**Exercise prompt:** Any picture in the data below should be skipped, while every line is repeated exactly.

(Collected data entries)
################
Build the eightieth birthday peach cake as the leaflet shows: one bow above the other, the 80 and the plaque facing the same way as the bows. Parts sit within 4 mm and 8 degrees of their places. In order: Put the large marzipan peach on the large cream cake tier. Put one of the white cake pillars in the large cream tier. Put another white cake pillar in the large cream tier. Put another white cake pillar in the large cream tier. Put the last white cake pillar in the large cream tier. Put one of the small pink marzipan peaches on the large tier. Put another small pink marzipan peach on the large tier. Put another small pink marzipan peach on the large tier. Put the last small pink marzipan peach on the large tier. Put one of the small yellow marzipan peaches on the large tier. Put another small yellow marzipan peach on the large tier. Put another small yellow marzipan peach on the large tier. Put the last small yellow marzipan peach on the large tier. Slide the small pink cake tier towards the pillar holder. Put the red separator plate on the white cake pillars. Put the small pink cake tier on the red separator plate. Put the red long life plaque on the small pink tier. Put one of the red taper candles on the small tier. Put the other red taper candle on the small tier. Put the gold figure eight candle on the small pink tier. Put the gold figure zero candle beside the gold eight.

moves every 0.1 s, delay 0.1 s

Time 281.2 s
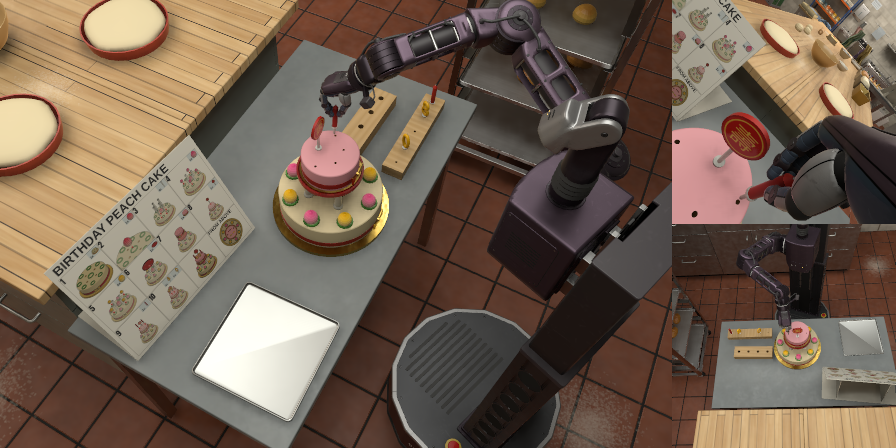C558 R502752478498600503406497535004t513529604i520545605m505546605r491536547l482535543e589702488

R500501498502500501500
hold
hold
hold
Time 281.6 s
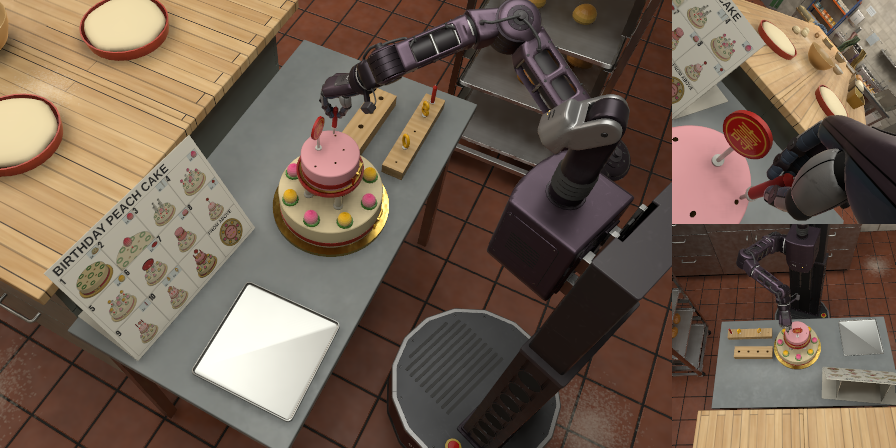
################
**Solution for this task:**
Build the eightieth birthday peach cake as the leaflet shows: one bow above the other, the 80 and the plaque facing the same way as the bows. Parts sit within 4 mm and 8 degrees of their places. In order: Put the large marzipan peach on the large cream cake tier. Put one of the white cake pillars in the large cream tier. Put another white cake pillar in the large cream tier. Put another white cake pillar in the large cream tier. Put the last white cake pillar in the large cream tier. Put one of the small pink marzipan peaches on the large tier. Put another small pink marzipan peach on the large tier. Put another small pink marzipan peach on the large tier. Put the last small pink marzipan peach on the large tier. Put one of the small yellow marzipan peaches on the large tier. Put another small yellow marzipan peach on the large tier. Put another small yellow marzipan peach on the large tier. Put the last small yellow marzipan peach on the large tier. Slide the small pink cake tier towards the pillar holder. Put the red separator plate on the white cake pillars. Put the small pink cake tier on the red separator plate. Put the red long life plaque on the small pink tier. Put one of the red taper candles on the small tier. Put the other red taper candle on the small tier. Put the gold figure eight candle on the small pink tier. Put the gold figure zero candle beside the gold eight.

moves every 0.1 s, delay 0.1 s

Time 281.2 s
C558 R502752478498600503406497535004t513529604i520545605m505546605r491536547l482535543e589702488

R500501498502500501500
hold
hold
hold
Time 281.6 s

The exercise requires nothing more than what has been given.